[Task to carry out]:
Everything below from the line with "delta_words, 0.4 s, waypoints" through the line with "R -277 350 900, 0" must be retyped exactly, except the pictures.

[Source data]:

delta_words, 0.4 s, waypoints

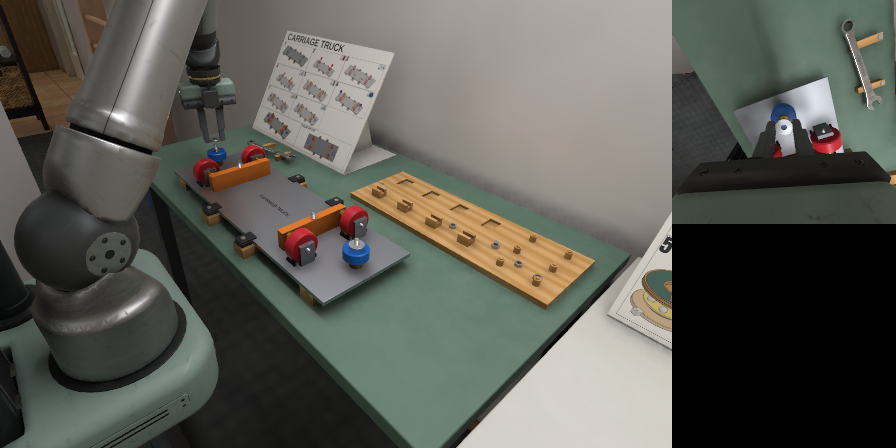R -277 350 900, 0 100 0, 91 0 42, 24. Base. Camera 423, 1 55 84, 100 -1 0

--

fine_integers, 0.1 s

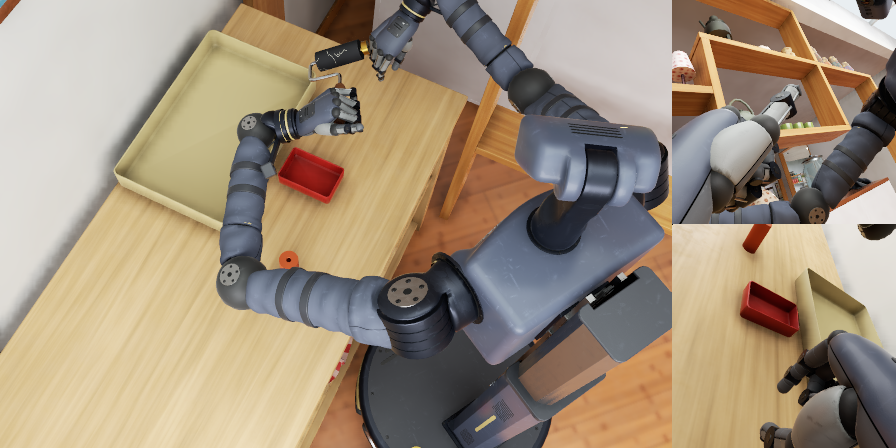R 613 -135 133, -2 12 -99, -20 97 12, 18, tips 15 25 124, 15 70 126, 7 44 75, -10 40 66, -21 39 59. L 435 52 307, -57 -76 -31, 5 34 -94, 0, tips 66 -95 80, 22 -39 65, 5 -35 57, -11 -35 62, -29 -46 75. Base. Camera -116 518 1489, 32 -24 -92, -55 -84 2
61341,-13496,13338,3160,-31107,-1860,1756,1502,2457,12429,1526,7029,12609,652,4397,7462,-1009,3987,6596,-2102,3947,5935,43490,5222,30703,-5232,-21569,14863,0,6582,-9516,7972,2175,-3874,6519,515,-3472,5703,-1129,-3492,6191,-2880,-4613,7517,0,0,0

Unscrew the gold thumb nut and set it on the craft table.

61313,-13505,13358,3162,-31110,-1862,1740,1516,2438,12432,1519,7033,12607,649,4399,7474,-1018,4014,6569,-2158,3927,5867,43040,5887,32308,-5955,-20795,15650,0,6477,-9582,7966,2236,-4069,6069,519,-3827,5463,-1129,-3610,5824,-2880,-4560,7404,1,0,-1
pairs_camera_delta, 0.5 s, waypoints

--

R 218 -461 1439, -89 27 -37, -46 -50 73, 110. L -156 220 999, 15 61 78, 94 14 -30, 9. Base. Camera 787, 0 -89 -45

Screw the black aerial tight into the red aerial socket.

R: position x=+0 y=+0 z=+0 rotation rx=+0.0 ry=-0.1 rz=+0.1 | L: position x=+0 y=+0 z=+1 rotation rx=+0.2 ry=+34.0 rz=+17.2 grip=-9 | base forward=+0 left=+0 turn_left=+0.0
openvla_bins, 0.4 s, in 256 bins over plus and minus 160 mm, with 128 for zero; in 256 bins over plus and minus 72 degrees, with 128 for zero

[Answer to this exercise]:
delta_words, 0.4 s, waypoints

R -277 350 900, 0 100 0, 91 0 42, 24. Base. Camera 423, 1 55 84, 100 -1 0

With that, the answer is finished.